Cabarrus

New Mount Pleasant principals plan to celebrate the positive

This week marks a lot of new beginnings: new school year, classes, teachers and probably shoes.

And both Mount Pleasant High and Middle schools have new principals, something that hasn’t happened in this small town since the last century.

Mount Pleasant schools are uniquely tied to the community, something both new principals recognize and appreciate about their positions.

High school principal Jon LaChance likes the closeness of Mount Pleasant, the fact that he can run into students or parents at the grocery store and have a conversation with them.

There’s a lot of school spirit, he said, and people who care about the school.

“I don’t know if I’d want a principalship anywhere else,” LaChance said.

Tim Farrar at Mount Pleasant Middle recognizes how important the schools are in this community. He’s already sat in on a Town Council meeting and is determined to make improvements to the campus, even as he plans for a new middle school.

“I’m going to be here to open a new school,” he said. “I’m here to make sure things are done right, and Mount Pleasant is taken care of.”

Neither LaChance nor Farrar thought he’d end up in school administration.

LaChance came to North Carolina from Niagara Falls, N.Y., to teach social studies and coach football.

Farrar, who grew up in the Washington, D.C., area, never set out to be a principal, either. But as a teacher, he saw the need for good administrators and was recruited by Cabarrus County to work in school administration. He met with former superintendent Harold “Butch” Winkler.

“I was hooked,” he said.

Both men miss being in the classroom.

“I was made to be a teacher,” LaChance said. He mostly misses the rapport with students, who now see him in a different role as an administrator.

Farrar – who loves middle school kids, with all their changes and challenges – plans to continue teaching from time to time.

As principal, Farrar’s goal is to offer the structure and guidance students need to learn from mistakes, and develop the skills and character traits they need to be successful.

With new leadership there will be changes at each school, though nothing as draconian as student rumors would have you believe.

LaChance, who was an assistant principal at Mount Pleasant, said students tend to think of him as “the enforcer,” and he’s heard the rumors about an end to senior privileges and dress code enforcement.
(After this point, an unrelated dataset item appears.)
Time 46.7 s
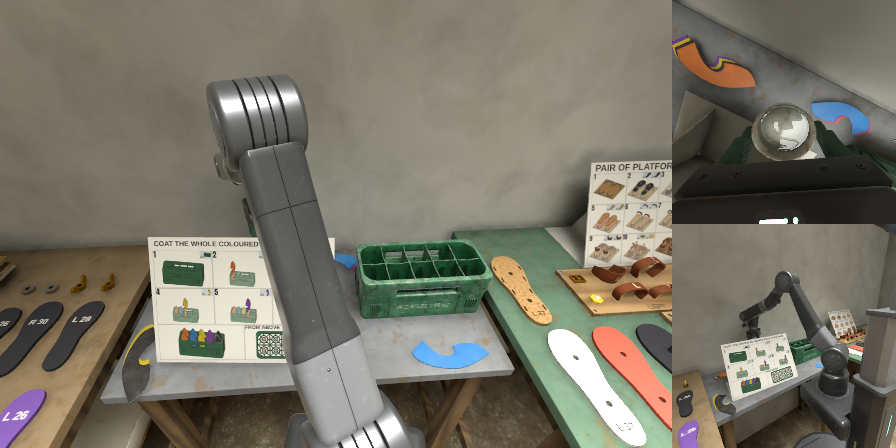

Neither is true, he said. He wants to do more celebrating and focusing on positivity while also making school administrators more visible and accessible.

Farrar, likewise, plans to celebrate positive behavior and academic achievement.

“I’ll be very visible and very involved,” he said. “I have an open-door policy. Come talk to me.”

Most of all, both principals are determined to help students learn.

First by supporting and encouraging teachers, and then by focusing on what students need, both Farrar and LaChance are still doing what they set out to do: teaching kids.